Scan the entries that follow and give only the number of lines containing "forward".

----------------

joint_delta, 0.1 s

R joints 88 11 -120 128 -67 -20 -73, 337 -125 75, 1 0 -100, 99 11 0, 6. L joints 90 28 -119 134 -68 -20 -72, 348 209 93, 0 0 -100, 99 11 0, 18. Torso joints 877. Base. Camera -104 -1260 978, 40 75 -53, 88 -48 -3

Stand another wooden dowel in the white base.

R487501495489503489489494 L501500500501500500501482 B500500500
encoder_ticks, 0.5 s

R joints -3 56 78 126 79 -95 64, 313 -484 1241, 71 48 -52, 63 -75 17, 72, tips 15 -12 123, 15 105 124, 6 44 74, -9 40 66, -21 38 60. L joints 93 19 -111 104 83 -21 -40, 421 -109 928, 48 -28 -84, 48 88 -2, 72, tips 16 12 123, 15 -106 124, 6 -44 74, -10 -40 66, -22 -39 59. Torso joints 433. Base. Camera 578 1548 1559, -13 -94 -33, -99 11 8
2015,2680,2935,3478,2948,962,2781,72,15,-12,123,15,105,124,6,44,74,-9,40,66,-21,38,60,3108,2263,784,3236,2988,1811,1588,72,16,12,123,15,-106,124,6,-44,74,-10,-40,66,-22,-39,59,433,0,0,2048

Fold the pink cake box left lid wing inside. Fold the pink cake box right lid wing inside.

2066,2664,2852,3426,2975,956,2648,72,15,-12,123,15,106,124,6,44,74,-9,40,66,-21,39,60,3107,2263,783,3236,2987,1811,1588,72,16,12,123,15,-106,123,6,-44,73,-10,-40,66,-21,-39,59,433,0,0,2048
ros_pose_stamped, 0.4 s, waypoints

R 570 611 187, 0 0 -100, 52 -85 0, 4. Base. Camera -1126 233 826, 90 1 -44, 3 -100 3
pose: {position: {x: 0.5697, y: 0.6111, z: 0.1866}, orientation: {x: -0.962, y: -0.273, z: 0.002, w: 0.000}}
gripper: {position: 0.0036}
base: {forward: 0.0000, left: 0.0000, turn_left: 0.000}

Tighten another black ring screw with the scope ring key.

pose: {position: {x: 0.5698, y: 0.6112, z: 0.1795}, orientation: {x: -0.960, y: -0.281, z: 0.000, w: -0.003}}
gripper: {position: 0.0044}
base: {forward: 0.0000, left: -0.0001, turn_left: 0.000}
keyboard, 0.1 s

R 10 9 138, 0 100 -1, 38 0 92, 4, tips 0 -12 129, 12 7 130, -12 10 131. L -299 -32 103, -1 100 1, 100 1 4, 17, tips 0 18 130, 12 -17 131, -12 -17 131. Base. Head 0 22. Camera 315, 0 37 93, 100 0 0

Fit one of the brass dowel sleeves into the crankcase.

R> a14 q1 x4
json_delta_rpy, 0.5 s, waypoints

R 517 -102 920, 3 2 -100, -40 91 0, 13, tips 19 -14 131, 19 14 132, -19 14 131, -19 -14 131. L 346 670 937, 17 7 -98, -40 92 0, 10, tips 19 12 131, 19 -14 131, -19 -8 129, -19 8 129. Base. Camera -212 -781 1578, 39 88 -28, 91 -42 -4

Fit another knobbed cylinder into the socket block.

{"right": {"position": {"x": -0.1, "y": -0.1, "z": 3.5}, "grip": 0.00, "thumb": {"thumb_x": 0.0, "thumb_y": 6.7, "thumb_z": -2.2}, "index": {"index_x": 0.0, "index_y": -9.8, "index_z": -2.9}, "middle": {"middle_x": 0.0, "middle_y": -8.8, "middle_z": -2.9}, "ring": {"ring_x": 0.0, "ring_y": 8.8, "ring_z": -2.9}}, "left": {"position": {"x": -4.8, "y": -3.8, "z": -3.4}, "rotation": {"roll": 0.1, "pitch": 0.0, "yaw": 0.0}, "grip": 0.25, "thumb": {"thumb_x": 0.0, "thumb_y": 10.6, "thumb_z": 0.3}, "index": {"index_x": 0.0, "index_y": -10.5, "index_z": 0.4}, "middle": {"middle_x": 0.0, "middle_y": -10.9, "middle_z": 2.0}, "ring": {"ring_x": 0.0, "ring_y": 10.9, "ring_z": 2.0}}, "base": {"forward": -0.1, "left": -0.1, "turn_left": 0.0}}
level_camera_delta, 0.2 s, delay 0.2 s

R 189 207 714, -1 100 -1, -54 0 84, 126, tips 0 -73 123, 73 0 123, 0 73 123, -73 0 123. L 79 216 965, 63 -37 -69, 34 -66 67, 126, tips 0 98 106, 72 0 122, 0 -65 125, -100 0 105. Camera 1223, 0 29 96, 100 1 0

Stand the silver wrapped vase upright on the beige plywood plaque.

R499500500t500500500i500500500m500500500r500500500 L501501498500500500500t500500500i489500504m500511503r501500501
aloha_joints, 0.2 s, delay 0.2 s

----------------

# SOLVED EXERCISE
3